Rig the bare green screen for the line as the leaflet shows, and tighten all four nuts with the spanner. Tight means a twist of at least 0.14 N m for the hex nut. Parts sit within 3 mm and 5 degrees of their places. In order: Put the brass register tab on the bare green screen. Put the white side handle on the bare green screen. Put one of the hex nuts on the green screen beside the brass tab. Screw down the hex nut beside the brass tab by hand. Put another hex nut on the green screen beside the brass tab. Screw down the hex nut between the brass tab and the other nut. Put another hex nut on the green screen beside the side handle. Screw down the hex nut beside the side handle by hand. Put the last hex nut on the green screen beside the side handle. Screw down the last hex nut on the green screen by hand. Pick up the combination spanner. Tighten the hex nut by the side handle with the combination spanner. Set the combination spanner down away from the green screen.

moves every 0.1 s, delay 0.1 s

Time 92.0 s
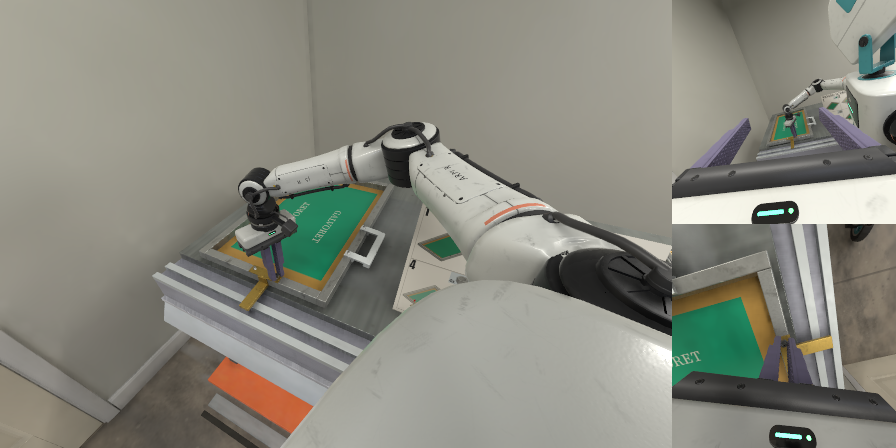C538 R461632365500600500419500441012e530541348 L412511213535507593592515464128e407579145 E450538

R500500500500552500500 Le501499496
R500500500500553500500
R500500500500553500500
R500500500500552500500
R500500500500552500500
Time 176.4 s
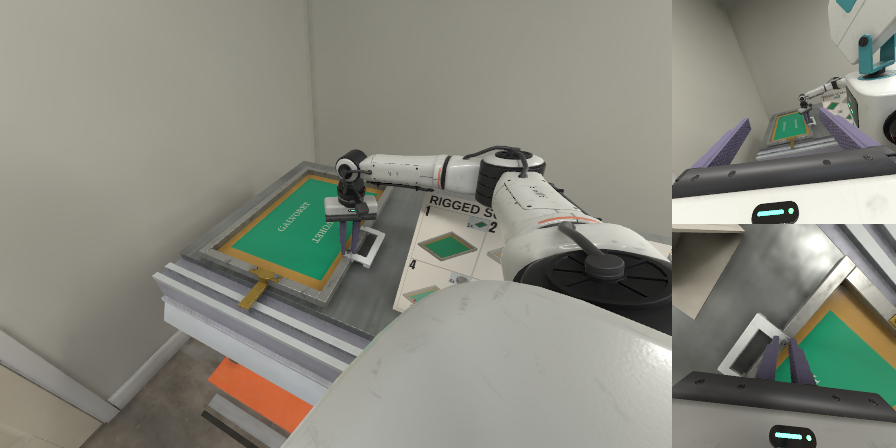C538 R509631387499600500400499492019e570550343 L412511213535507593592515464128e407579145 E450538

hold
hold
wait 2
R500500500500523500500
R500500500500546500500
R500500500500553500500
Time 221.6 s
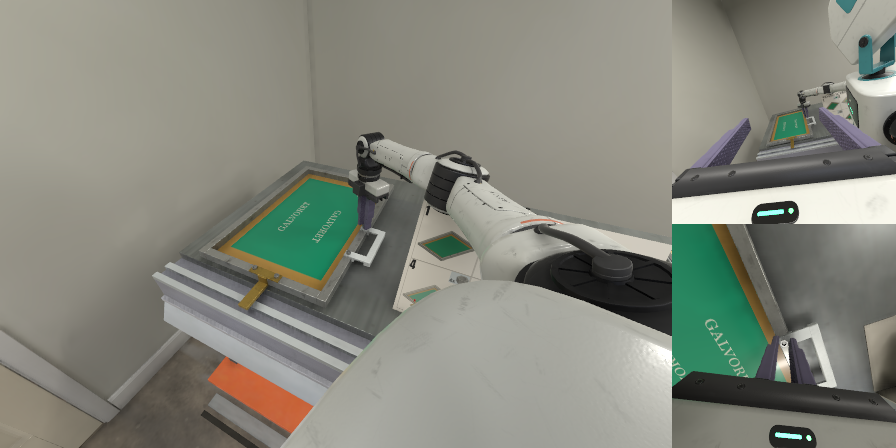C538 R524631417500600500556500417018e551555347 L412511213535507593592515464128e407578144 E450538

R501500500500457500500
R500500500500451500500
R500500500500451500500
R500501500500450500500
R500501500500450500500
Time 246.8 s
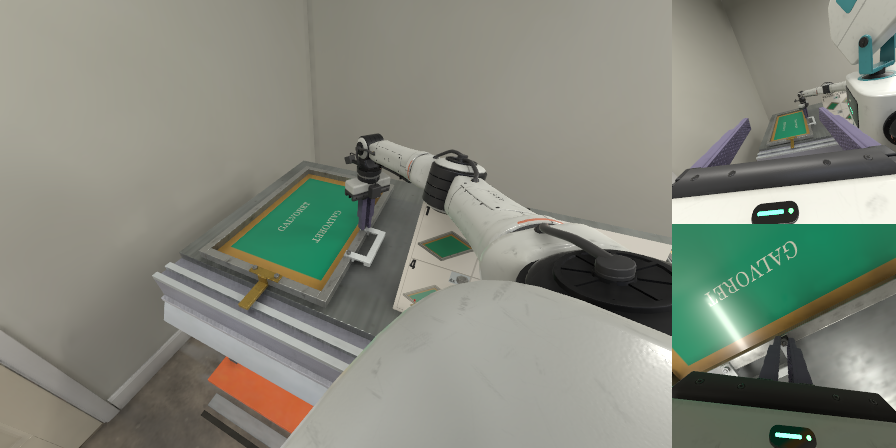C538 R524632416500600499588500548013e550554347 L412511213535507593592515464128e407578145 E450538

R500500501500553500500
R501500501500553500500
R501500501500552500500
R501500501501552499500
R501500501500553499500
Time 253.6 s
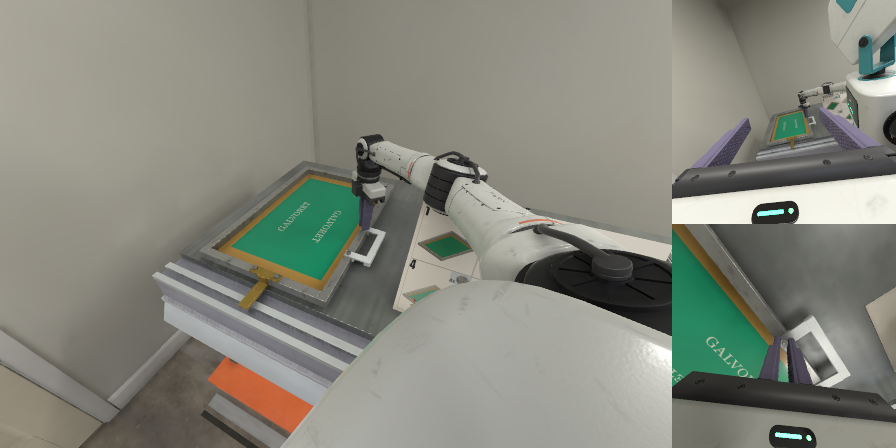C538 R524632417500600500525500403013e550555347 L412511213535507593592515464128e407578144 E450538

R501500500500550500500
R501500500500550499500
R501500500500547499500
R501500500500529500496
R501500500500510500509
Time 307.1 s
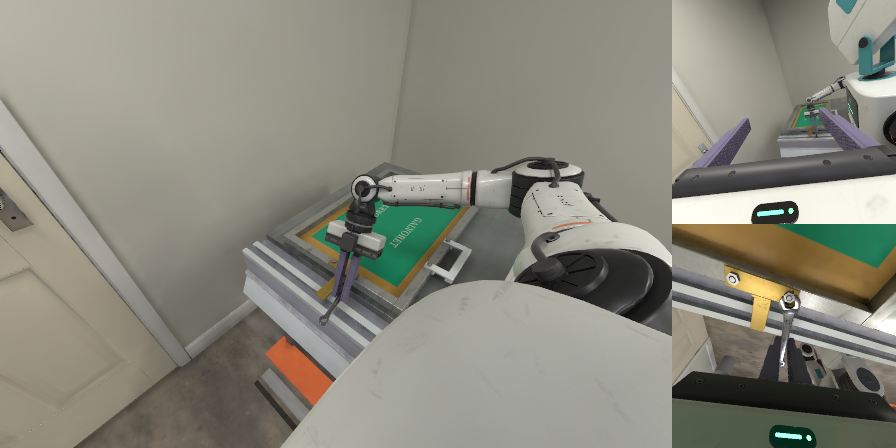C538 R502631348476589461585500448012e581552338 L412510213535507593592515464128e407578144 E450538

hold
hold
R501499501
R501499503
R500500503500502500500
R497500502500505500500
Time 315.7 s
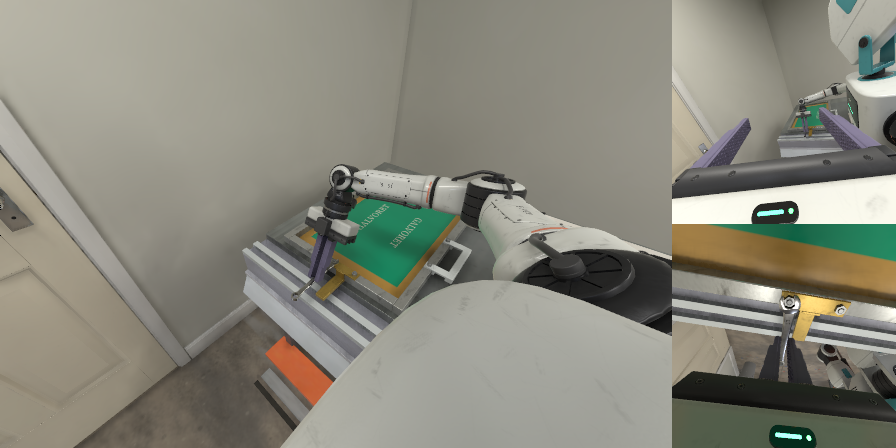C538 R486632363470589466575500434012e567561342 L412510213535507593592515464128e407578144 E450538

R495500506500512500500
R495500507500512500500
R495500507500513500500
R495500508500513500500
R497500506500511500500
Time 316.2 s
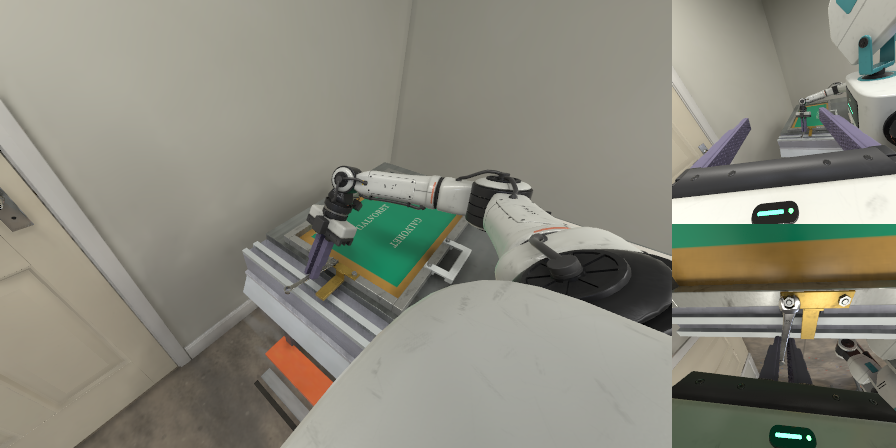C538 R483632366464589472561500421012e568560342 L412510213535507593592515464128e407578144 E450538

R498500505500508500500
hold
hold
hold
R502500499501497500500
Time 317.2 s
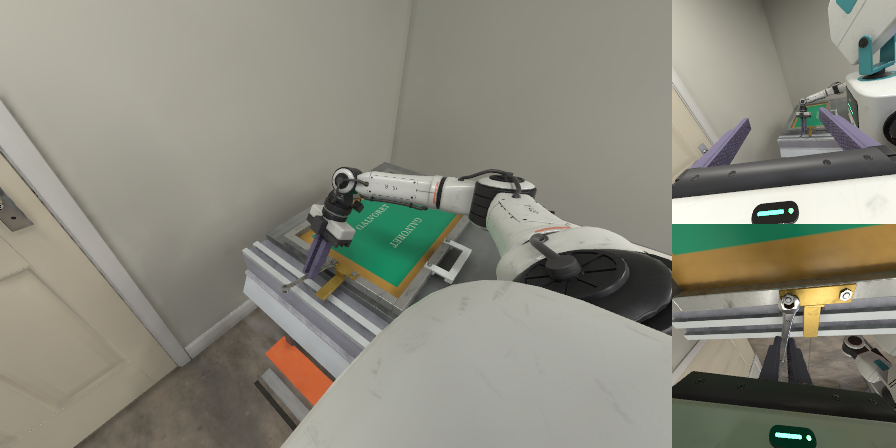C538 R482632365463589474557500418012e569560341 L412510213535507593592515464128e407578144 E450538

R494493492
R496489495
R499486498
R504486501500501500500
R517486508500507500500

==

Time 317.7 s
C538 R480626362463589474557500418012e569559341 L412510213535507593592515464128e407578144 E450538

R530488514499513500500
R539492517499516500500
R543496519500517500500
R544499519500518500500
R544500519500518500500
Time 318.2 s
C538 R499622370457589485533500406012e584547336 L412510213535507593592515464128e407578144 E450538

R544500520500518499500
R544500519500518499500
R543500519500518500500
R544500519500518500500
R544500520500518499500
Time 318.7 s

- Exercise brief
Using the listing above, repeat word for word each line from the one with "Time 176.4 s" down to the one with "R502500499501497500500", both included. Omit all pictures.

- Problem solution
Time 176.4 s
C538 R509631387499600500400499492019e570550343 L412511213535507593592515464128e407579145 E450538

hold
hold
wait 2
R500500500500523500500
R500500500500546500500
R500500500500553500500
Time 221.6 s
C538 R524631417500600500556500417018e551555347 L412511213535507593592515464128e407578144 E450538

R501500500500457500500
R500500500500451500500
R500500500500451500500
R500501500500450500500
R500501500500450500500
Time 246.8 s
C538 R524632416500600499588500548013e550554347 L412511213535507593592515464128e407578145 E450538

R500500501500553500500
R501500501500553500500
R501500501500552500500
R501500501501552499500
R501500501500553499500
Time 253.6 s
C538 R524632417500600500525500403013e550555347 L412511213535507593592515464128e407578144 E450538

R501500500500550500500
R501500500500550499500
R501500500500547499500
R501500500500529500496
R501500500500510500509
Time 307.1 s
C538 R502631348476589461585500448012e581552338 L412510213535507593592515464128e407578144 E450538

hold
hold
R501499501
R501499503
R500500503500502500500
R497500502500505500500
Time 315.7 s
C538 R486632363470589466575500434012e567561342 L412510213535507593592515464128e407578144 E450538

R495500506500512500500
R495500507500512500500
R495500507500513500500
R495500508500513500500
R497500506500511500500
Time 316.2 s
C538 R483632366464589472561500421012e568560342 L412510213535507593592515464128e407578144 E450538

R498500505500508500500
hold
hold
hold
R502500499501497500500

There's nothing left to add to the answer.